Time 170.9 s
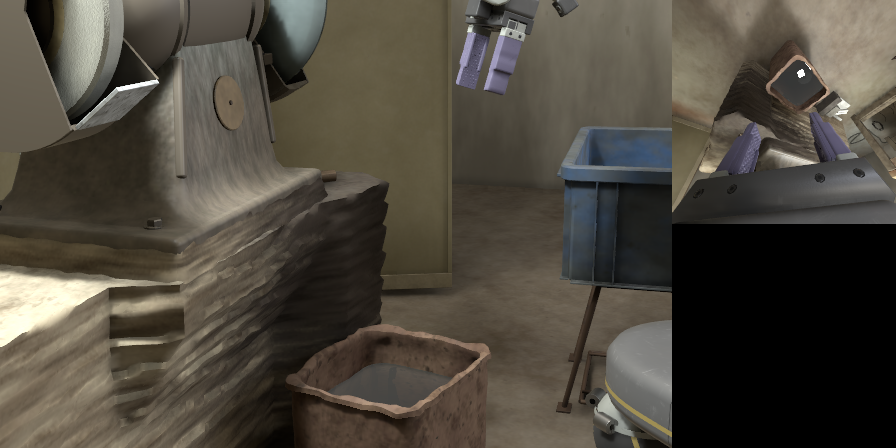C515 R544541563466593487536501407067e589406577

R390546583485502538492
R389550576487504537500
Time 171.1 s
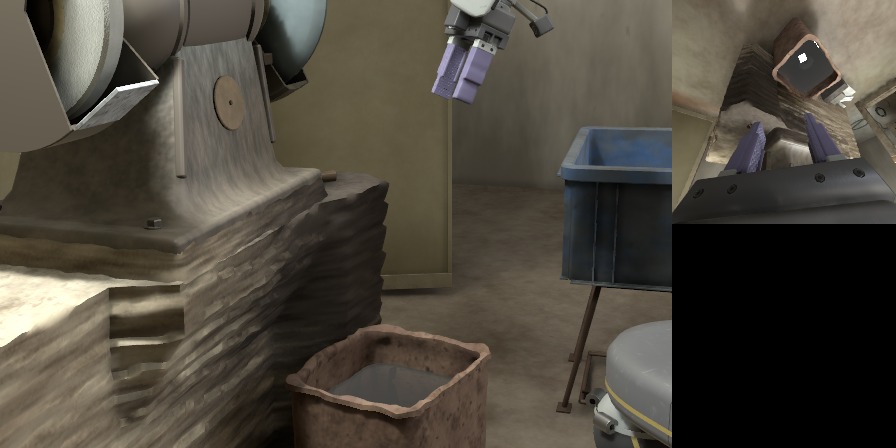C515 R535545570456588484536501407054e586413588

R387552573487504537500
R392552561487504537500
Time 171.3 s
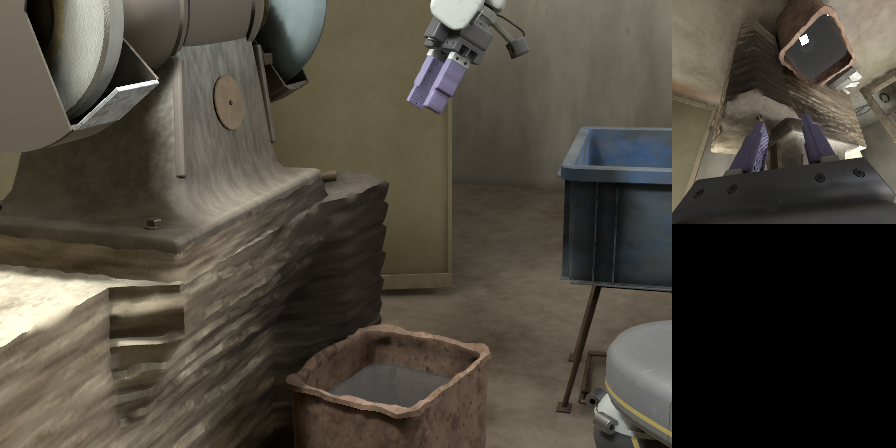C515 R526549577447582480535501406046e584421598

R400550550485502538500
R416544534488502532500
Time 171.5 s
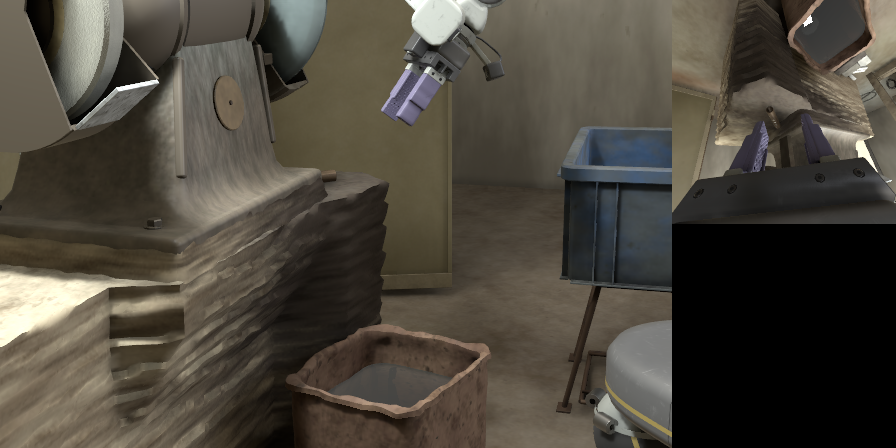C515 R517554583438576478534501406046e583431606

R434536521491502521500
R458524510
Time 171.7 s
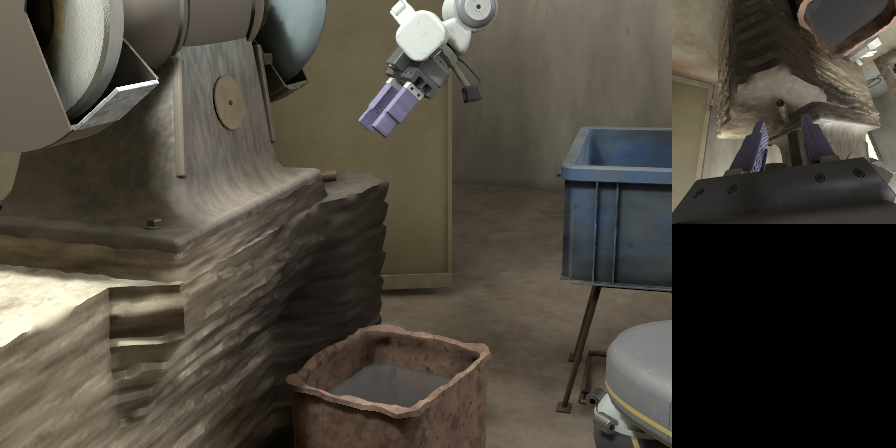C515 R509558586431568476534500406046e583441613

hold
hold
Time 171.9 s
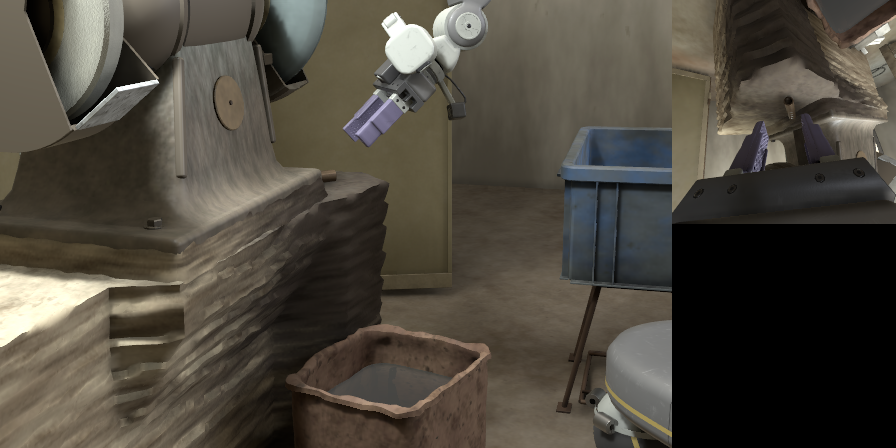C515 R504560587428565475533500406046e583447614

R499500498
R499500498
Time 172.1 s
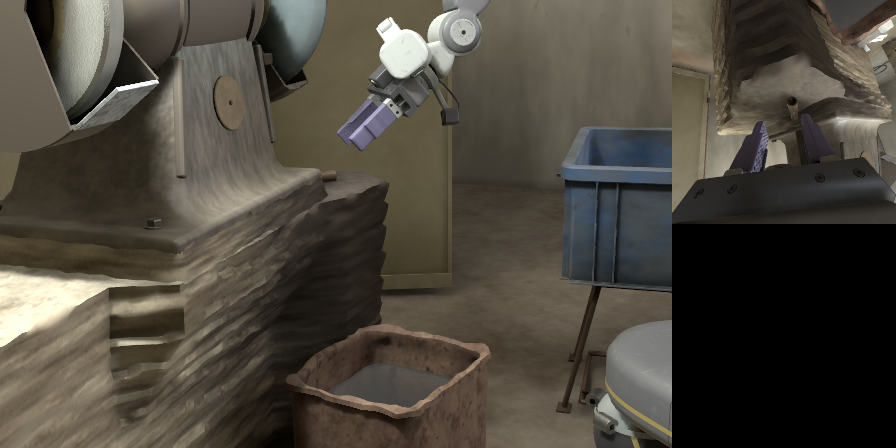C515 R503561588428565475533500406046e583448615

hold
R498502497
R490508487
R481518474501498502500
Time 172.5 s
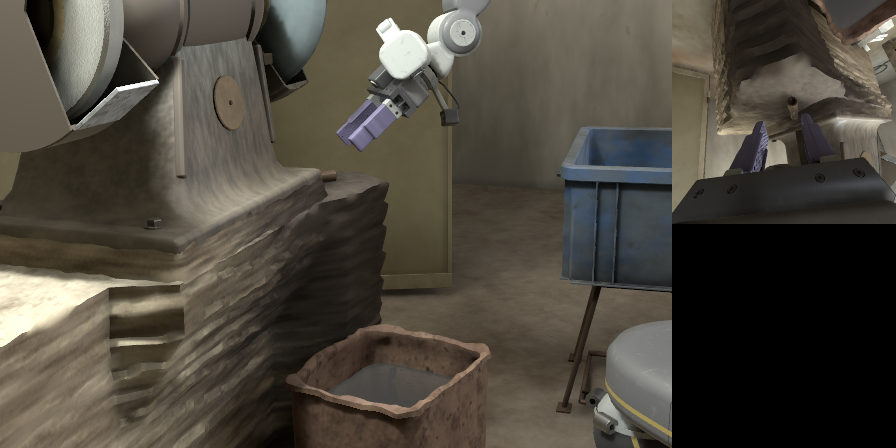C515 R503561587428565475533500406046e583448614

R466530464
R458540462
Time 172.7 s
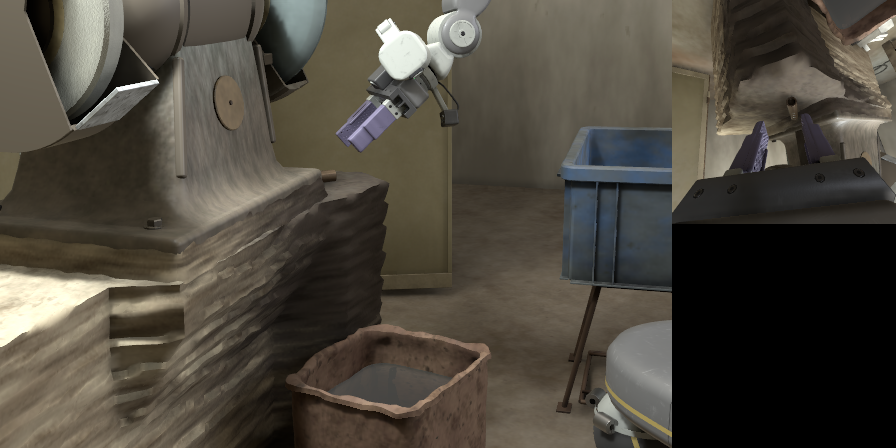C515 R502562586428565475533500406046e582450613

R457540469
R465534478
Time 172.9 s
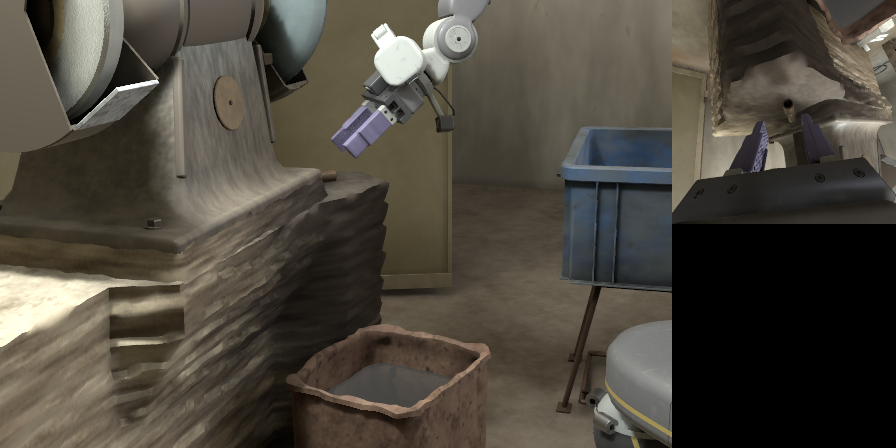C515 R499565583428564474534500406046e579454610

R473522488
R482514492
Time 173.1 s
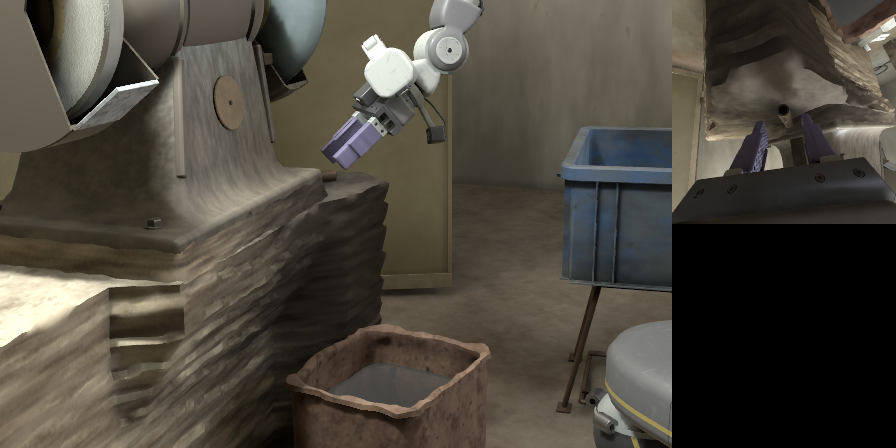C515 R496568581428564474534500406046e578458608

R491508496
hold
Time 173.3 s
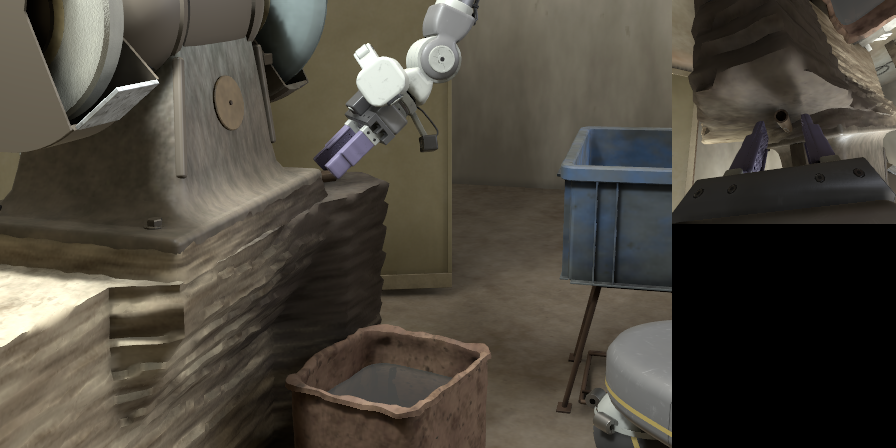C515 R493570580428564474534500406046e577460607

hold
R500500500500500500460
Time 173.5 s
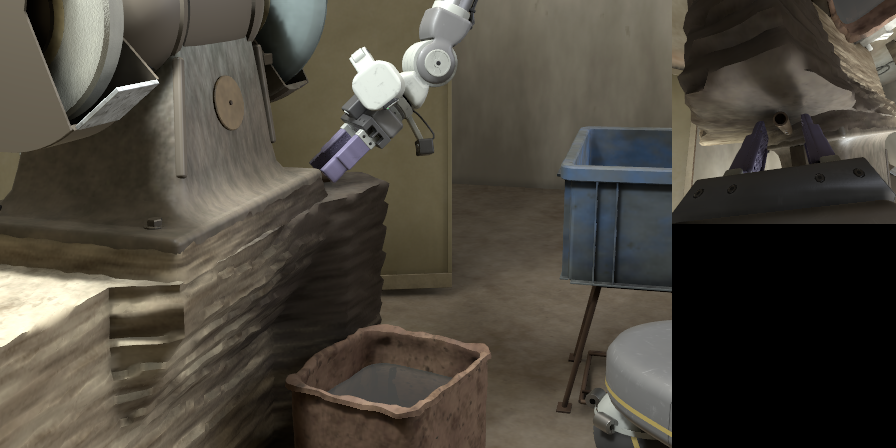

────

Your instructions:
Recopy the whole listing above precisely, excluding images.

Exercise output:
Time 170.9 s
C515 R544541563466593487536501407067e589406577

R390546583485502538492
R389550576487504537500
Time 171.1 s
C515 R535545570456588484536501407054e586413588

R387552573487504537500
R392552561487504537500
Time 171.3 s
C515 R526549577447582480535501406046e584421598

R400550550485502538500
R416544534488502532500
Time 171.5 s
C515 R517554583438576478534501406046e583431606

R434536521491502521500
R458524510
Time 171.7 s
C515 R509558586431568476534500406046e583441613

hold
hold
Time 171.9 s
C515 R504560587428565475533500406046e583447614

R499500498
R499500498
Time 172.1 s
C515 R503561588428565475533500406046e583448615

hold
R498502497
R490508487
R481518474501498502500
Time 172.5 s
C515 R503561587428565475533500406046e583448614

R466530464
R458540462
Time 172.7 s
C515 R502562586428565475533500406046e582450613

R457540469
R465534478
Time 172.9 s
C515 R499565583428564474534500406046e579454610

R473522488
R482514492
Time 173.1 s
C515 R496568581428564474534500406046e578458608

R491508496
hold
Time 173.3 s
C515 R493570580428564474534500406046e577460607

hold
R500500500500500500460
Time 173.5 s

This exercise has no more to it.